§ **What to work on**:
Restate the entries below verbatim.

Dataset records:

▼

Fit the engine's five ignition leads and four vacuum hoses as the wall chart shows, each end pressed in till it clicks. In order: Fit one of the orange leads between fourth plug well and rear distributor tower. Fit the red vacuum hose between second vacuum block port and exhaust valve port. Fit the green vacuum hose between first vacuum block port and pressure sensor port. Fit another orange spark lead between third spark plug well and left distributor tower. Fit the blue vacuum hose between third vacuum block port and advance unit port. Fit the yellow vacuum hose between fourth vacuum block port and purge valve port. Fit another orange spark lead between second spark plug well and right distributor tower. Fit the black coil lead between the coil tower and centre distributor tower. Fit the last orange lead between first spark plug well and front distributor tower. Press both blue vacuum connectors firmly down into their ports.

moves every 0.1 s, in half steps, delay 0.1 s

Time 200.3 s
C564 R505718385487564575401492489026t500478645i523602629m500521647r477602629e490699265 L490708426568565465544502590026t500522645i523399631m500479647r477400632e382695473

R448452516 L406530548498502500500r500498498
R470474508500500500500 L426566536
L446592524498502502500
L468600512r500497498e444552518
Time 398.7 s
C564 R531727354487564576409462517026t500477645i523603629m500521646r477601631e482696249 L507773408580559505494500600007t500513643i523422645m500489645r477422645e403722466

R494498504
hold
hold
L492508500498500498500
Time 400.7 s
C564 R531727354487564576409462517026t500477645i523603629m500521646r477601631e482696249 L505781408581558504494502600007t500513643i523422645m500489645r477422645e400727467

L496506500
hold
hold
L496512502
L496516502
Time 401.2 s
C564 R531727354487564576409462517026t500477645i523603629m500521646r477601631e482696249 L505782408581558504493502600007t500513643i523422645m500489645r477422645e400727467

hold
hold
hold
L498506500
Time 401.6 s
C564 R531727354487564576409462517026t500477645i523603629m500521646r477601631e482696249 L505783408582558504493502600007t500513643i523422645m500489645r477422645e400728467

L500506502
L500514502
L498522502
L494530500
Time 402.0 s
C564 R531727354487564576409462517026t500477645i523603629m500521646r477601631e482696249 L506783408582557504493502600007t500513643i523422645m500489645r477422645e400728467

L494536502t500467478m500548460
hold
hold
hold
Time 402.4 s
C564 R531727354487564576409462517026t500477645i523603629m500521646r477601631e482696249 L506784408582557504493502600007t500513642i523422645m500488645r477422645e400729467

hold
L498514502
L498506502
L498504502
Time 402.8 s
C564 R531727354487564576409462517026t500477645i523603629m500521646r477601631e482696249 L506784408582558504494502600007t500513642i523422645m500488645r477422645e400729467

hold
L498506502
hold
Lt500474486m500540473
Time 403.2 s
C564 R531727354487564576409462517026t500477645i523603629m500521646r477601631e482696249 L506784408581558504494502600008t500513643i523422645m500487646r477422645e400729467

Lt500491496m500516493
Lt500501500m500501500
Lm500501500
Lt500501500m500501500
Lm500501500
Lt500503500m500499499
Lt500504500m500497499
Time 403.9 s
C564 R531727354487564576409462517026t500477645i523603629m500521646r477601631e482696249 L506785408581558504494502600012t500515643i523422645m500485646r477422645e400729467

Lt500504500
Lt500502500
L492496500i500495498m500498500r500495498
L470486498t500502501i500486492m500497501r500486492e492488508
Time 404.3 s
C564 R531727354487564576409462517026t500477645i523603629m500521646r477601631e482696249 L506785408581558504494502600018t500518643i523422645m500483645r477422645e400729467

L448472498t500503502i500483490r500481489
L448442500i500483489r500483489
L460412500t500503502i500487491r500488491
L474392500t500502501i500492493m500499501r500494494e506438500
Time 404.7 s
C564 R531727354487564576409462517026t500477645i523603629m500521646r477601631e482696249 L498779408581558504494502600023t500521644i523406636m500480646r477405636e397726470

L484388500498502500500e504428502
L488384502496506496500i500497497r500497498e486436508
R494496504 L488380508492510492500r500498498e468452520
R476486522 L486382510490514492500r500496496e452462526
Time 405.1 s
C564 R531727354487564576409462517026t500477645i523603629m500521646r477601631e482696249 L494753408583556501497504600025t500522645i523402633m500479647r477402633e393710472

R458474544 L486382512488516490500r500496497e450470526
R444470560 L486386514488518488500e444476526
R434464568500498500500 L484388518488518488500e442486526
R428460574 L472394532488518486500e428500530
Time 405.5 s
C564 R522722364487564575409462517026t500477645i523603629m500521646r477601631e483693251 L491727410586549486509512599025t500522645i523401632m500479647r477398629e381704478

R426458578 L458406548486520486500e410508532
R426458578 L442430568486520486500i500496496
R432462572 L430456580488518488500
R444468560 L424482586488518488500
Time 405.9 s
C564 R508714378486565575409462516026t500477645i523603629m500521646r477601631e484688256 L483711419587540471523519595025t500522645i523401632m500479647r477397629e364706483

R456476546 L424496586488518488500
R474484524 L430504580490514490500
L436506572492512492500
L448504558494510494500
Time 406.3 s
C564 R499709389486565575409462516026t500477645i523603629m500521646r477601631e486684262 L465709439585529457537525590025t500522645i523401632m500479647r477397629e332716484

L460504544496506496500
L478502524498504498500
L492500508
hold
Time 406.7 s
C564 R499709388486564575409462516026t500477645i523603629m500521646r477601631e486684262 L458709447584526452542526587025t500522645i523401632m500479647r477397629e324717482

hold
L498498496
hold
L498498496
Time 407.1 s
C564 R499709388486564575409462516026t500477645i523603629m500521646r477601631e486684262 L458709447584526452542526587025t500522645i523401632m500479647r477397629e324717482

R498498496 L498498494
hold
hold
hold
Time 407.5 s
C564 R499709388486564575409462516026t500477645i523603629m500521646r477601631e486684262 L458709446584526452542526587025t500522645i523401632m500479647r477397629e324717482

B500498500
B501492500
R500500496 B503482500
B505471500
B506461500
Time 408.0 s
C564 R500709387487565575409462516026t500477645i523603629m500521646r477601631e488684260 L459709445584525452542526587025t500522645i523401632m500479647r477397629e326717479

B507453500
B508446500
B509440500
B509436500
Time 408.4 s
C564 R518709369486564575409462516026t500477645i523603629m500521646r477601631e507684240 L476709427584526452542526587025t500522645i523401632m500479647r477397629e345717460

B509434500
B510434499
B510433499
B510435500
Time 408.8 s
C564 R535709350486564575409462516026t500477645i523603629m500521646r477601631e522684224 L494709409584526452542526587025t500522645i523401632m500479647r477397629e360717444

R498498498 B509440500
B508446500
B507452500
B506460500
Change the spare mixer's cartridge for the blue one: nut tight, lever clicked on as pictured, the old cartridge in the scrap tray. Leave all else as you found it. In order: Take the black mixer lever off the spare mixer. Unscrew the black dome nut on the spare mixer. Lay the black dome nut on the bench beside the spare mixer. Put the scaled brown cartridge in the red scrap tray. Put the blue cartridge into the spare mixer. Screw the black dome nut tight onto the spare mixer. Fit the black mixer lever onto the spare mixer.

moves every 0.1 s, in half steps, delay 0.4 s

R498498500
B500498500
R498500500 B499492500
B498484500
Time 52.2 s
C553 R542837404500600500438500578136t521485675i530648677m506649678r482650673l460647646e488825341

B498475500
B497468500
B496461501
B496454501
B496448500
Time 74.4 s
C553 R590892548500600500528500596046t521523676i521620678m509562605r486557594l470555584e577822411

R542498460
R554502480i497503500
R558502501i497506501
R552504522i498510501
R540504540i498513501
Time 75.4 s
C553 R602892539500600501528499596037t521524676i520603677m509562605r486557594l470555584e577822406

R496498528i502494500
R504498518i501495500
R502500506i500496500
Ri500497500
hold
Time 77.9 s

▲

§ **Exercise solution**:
Fit the engine's five ignition leads and four vacuum hoses as the wall chart shows, each end pressed in till it clicks. In order: Fit one of the orange leads between fourth plug well and rear distributor tower. Fit the red vacuum hose between second vacuum block port and exhaust valve port. Fit the green vacuum hose between first vacuum block port and pressure sensor port. Fit another orange spark lead between third spark plug well and left distributor tower. Fit the blue vacuum hose between third vacuum block port and advance unit port. Fit the yellow vacuum hose between fourth vacuum block port and purge valve port. Fit another orange spark lead between second spark plug well and right distributor tower. Fit the black coil lead between the coil tower and centre distributor tower. Fit the last orange lead between first spark plug well and front distributor tower. Press both blue vacuum connectors firmly down into their ports.

moves every 0.1 s, in half steps, delay 0.1 s

Time 200.3 s
C564 R505718385487564575401492489026t500478645i523602629m500521647r477602629e490699265 L490708426568565465544502590026t500522645i523399631m500479647r477400632e382695473

R448452516 L406530548498502500500r500498498
R470474508500500500500 L426566536
L446592524498502502500
L468600512r500497498e444552518
Time 398.7 s
C564 R531727354487564576409462517026t500477645i523603629m500521646r477601631e482696249 L507773408580559505494500600007t500513643i523422645m500489645r477422645e403722466

R494498504
hold
hold
L492508500498500498500
Time 400.7 s
C564 R531727354487564576409462517026t500477645i523603629m500521646r477601631e482696249 L505781408581558504494502600007t500513643i523422645m500489645r477422645e400727467

L496506500
hold
hold
L496512502
L496516502
Time 401.2 s
C564 R531727354487564576409462517026t500477645i523603629m500521646r477601631e482696249 L505782408581558504493502600007t500513643i523422645m500489645r477422645e400727467

hold
hold
hold
L498506500
Time 401.6 s
C564 R531727354487564576409462517026t500477645i523603629m500521646r477601631e482696249 L505783408582558504493502600007t500513643i523422645m500489645r477422645e400728467

L500506502
L500514502
L498522502
L494530500
Time 402.0 s
C564 R531727354487564576409462517026t500477645i523603629m500521646r477601631e482696249 L506783408582557504493502600007t500513643i523422645m500489645r477422645e400728467

L494536502t500467478m500548460
hold
hold
hold
Time 402.4 s
C564 R531727354487564576409462517026t500477645i523603629m500521646r477601631e482696249 L506784408582557504493502600007t500513642i523422645m500488645r477422645e400729467

hold
L498514502
L498506502
L498504502
Time 402.8 s
C564 R531727354487564576409462517026t500477645i523603629m500521646r477601631e482696249 L506784408582558504494502600007t500513642i523422645m500488645r477422645e400729467

hold
L498506502
hold
Lt500474486m500540473
Time 403.2 s
C564 R531727354487564576409462517026t500477645i523603629m500521646r477601631e482696249 L506784408581558504494502600008t500513643i523422645m500487646r477422645e400729467

Lt500491496m500516493
Lt500501500m500501500
Lm500501500
Lt500501500m500501500
Lm500501500
Lt500503500m500499499
Lt500504500m500497499
Time 403.9 s
C564 R531727354487564576409462517026t500477645i523603629m500521646r477601631e482696249 L506785408581558504494502600012t500515643i523422645m500485646r477422645e400729467

Lt500504500
Lt500502500
L492496500i500495498m500498500r500495498
L470486498t500502501i500486492m500497501r500486492e492488508
Time 404.3 s
C564 R531727354487564576409462517026t500477645i523603629m500521646r477601631e482696249 L506785408581558504494502600018t500518643i523422645m500483645r477422645e400729467

L448472498t500503502i500483490r500481489
L448442500i500483489r500483489
L460412500t500503502i500487491r500488491
L474392500t500502501i500492493m500499501r500494494e506438500
Time 404.7 s
C564 R531727354487564576409462517026t500477645i523603629m500521646r477601631e482696249 L498779408581558504494502600023t500521644i523406636m500480646r477405636e397726470

L484388500498502500500e504428502
L488384502496506496500i500497497r500497498e486436508
R494496504 L488380508492510492500r500498498e468452520
R476486522 L486382510490514492500r500496496e452462526
Time 405.1 s
C564 R531727354487564576409462517026t500477645i523603629m500521646r477601631e482696249 L494753408583556501497504600025t500522645i523402633m500479647r477402633e393710472

R458474544 L486382512488516490500r500496497e450470526
R444470560 L486386514488518488500e444476526
R434464568500498500500 L484388518488518488500e442486526
R428460574 L472394532488518486500e428500530
Time 405.5 s
C564 R522722364487564575409462517026t500477645i523603629m500521646r477601631e483693251 L491727410586549486509512599025t500522645i523401632m500479647r477398629e381704478

R426458578 L458406548486520486500e410508532
R426458578 L442430568486520486500i500496496
R432462572 L430456580488518488500
R444468560 L424482586488518488500
Time 405.9 s
C564 R508714378486565575409462516026t500477645i523603629m500521646r477601631e484688256 L483711419587540471523519595025t500522645i523401632m500479647r477397629e364706483

R456476546 L424496586488518488500
R474484524 L430504580490514490500
L436506572492512492500
L448504558494510494500
Time 406.3 s
C564 R499709389486565575409462516026t500477645i523603629m500521646r477601631e486684262 L465709439585529457537525590025t500522645i523401632m500479647r477397629e332716484

L460504544496506496500
L478502524498504498500
L492500508
hold
Time 406.7 s
C564 R499709388486564575409462516026t500477645i523603629m500521646r477601631e486684262 L458709447584526452542526587025t500522645i523401632m500479647r477397629e324717482

hold
L498498496
hold
L498498496
Time 407.1 s
C564 R499709388486564575409462516026t500477645i523603629m500521646r477601631e486684262 L458709447584526452542526587025t500522645i523401632m500479647r477397629e324717482

R498498496 L498498494
hold
hold
hold
Time 407.5 s
C564 R499709388486564575409462516026t500477645i523603629m500521646r477601631e486684262 L458709446584526452542526587025t500522645i523401632m500479647r477397629e324717482

B500498500
B501492500
R500500496 B503482500
B505471500
B506461500
Time 408.0 s
C564 R500709387487565575409462516026t500477645i523603629m500521646r477601631e488684260 L459709445584525452542526587025t500522645i523401632m500479647r477397629e326717479

B507453500
B508446500
B509440500
B509436500
Time 408.4 s
C564 R518709369486564575409462516026t500477645i523603629m500521646r477601631e507684240 L476709427584526452542526587025t500522645i523401632m500479647r477397629e345717460

B509434500
B510434499
B510433499
B510435500
Time 408.8 s
C564 R535709350486564575409462516026t500477645i523603629m500521646r477601631e522684224 L494709409584526452542526587025t500522645i523401632m500479647r477397629e360717444

R498498498 B509440500
B508446500
B507452500
B506460500
Change the spare mixer's cartridge for the blue one: nut tight, lever clicked on as pictured, the old cartridge in the scrap tray. Leave all else as you found it. In order: Take the black mixer lever off the spare mixer. Unscrew the black dome nut on the spare mixer. Lay the black dome nut on the bench beside the spare mixer. Put the scaled brown cartridge in the red scrap tray. Put the blue cartridge into the spare mixer. Screw the black dome nut tight onto the spare mixer. Fit the black mixer lever onto the spare mixer.

moves every 0.1 s, in half steps, delay 0.4 s

R498498500
B500498500
R498500500 B499492500
B498484500
Time 52.2 s
C553 R542837404500600500438500578136t521485675i530648677m506649678r482650673l460647646e488825341

B498475500
B497468500
B496461501
B496454501
B496448500
Time 74.4 s
C553 R590892548500600500528500596046t521523676i521620678m509562605r486557594l470555584e577822411

R542498460
R554502480i497503500
R558502501i497506501
R552504522i498510501
R540504540i498513501
Time 75.4 s
C553 R602892539500600501528499596037t521524676i520603677m509562605r486557594l470555584e577822406

R496498528i502494500
R504498518i501495500
R502500506i500496500
Ri500497500
hold
Time 77.9 s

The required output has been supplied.